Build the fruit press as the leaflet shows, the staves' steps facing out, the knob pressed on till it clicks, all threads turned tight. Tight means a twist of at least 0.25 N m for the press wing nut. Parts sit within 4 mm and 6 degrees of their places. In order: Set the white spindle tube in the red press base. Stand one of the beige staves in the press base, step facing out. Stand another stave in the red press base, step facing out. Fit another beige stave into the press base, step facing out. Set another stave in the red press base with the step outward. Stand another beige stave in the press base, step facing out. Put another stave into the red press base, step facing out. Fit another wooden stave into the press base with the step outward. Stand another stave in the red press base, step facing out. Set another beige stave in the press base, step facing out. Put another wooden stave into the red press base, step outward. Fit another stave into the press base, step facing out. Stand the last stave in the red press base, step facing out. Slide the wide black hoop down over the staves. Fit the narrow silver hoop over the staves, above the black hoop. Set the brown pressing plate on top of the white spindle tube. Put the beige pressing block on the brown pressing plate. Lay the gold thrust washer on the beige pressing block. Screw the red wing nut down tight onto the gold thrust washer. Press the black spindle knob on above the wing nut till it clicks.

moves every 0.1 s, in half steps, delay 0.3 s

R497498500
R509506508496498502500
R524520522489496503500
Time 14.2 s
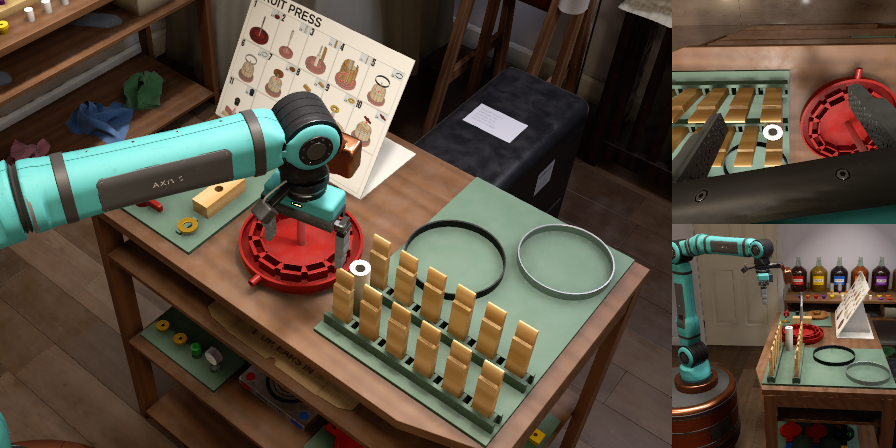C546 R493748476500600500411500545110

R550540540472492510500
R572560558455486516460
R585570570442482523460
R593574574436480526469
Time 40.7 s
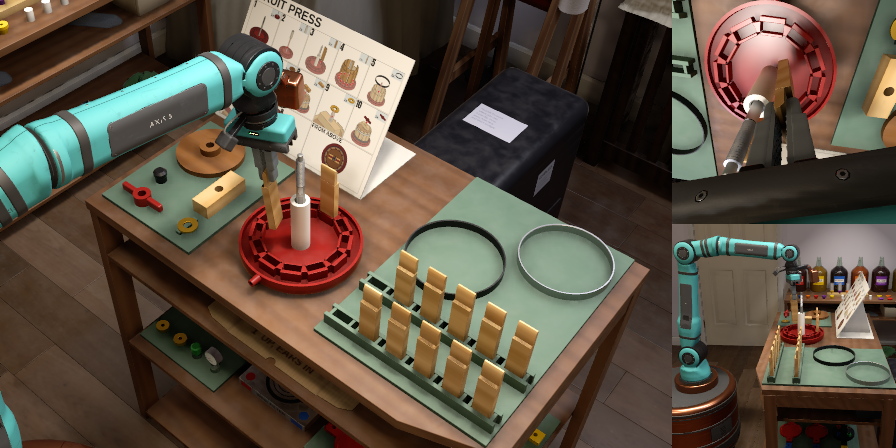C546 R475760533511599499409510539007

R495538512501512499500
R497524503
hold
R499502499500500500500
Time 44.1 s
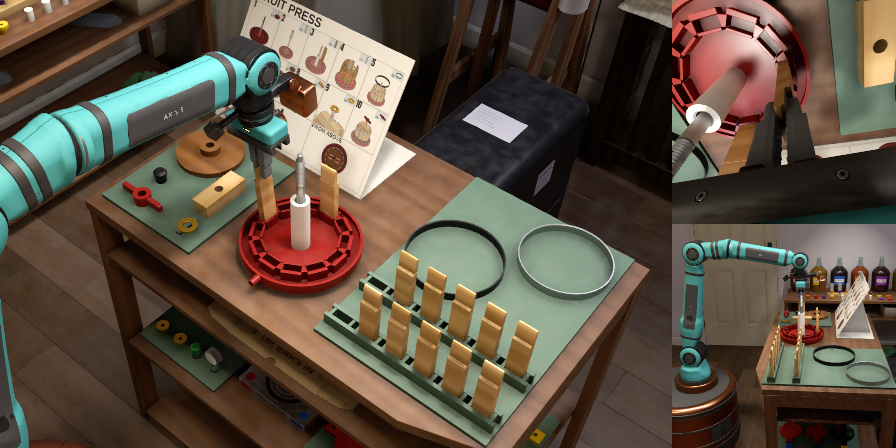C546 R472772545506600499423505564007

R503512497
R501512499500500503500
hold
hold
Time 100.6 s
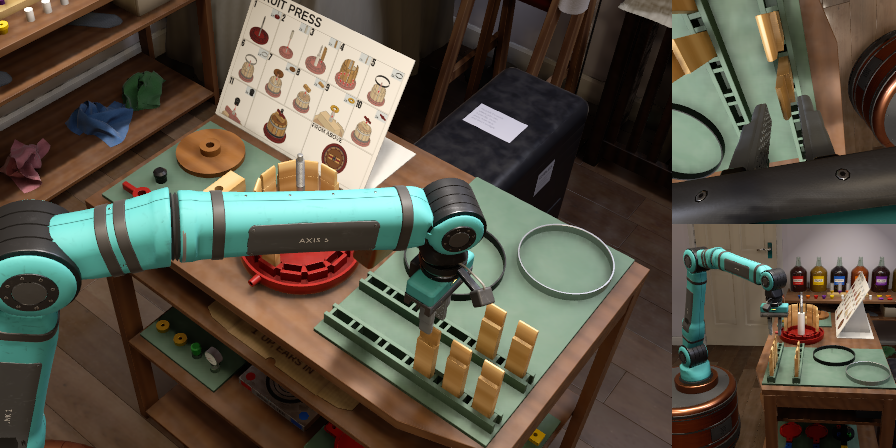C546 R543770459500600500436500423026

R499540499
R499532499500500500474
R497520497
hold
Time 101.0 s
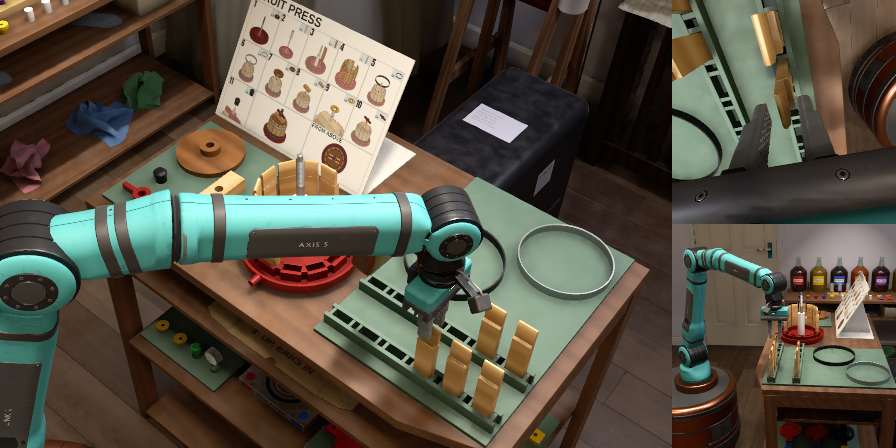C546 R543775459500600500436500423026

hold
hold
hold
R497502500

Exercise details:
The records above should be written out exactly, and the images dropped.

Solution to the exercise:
Build the fruit press as the leaflet shows, the staves' steps facing out, the knob pressed on till it clicks, all threads turned tight. Tight means a twist of at least 0.25 N m for the press wing nut. Parts sit within 4 mm and 6 degrees of their places. In order: Set the white spindle tube in the red press base. Stand one of the beige staves in the press base, step facing out. Stand another stave in the red press base, step facing out. Fit another beige stave into the press base, step facing out. Set another stave in the red press base with the step outward. Stand another beige stave in the press base, step facing out. Put another stave into the red press base, step facing out. Fit another wooden stave into the press base with the step outward. Stand another stave in the red press base, step facing out. Set another beige stave in the press base, step facing out. Put another wooden stave into the red press base, step outward. Fit another stave into the press base, step facing out. Stand the last stave in the red press base, step facing out. Slide the wide black hoop down over the staves. Fit the narrow silver hoop over the staves, above the black hoop. Set the brown pressing plate on top of the white spindle tube. Put the beige pressing block on the brown pressing plate. Lay the gold thrust washer on the beige pressing block. Screw the red wing nut down tight onto the gold thrust washer. Press the black spindle knob on above the wing nut till it clicks.

moves every 0.1 s, in half steps, delay 0.3 s

R497498500
R509506508496498502500
R524520522489496503500
Time 14.2 s
C546 R493748476500600500411500545110

R550540540472492510500
R572560558455486516460
R585570570442482523460
R593574574436480526469
Time 40.7 s
C546 R475760533511599499409510539007

R495538512501512499500
R497524503
hold
R499502499500500500500
Time 44.1 s
C546 R472772545506600499423505564007

R503512497
R501512499500500503500
hold
hold
Time 100.6 s
C546 R543770459500600500436500423026

R499540499
R499532499500500500474
R497520497
hold
Time 101.0 s
C546 R543775459500600500436500423026

hold
hold
hold
R497502500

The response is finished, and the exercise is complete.